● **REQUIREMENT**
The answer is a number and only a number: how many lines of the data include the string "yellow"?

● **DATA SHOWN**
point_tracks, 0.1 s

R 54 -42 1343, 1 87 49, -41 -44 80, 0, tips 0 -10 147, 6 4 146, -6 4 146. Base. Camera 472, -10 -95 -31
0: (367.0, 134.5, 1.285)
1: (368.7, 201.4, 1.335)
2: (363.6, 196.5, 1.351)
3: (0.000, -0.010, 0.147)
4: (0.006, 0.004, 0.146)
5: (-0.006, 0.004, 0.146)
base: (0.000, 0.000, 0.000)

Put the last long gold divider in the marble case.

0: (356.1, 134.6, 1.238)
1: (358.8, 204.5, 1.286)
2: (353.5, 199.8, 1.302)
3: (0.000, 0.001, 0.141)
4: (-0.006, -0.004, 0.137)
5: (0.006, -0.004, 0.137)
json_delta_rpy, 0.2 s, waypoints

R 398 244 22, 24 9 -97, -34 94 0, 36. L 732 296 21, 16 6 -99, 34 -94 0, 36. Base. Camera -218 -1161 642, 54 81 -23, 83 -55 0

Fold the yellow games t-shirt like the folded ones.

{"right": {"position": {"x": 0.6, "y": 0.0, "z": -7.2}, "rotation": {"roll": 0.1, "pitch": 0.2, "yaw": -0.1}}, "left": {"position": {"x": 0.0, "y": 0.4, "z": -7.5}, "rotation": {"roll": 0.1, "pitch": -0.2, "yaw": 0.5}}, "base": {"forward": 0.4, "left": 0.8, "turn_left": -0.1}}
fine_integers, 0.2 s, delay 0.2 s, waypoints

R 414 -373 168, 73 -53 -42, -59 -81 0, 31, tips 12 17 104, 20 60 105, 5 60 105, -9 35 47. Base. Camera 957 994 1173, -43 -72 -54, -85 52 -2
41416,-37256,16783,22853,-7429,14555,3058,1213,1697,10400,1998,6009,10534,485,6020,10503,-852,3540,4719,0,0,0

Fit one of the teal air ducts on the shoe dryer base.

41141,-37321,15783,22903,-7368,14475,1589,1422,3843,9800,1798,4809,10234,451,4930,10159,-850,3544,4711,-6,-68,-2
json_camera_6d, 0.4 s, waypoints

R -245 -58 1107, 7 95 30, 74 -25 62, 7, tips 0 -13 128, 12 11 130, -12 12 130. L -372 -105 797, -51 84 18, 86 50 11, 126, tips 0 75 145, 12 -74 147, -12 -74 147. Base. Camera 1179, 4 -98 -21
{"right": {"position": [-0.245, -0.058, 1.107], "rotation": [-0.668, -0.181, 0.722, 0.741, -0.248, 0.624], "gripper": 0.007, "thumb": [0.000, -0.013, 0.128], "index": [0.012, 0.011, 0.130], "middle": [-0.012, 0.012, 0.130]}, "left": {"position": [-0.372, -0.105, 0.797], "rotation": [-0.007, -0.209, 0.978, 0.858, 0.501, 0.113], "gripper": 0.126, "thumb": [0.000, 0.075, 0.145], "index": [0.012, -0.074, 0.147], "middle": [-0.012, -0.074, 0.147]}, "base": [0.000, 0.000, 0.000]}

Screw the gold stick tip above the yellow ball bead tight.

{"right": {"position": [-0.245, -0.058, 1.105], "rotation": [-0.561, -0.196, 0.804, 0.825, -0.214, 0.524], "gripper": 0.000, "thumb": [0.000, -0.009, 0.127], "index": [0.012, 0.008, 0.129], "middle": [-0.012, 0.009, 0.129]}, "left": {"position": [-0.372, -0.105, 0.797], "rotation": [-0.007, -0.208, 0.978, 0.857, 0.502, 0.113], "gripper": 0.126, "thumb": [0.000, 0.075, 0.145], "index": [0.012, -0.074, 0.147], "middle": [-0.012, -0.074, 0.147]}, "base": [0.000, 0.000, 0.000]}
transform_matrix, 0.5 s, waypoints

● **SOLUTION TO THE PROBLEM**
2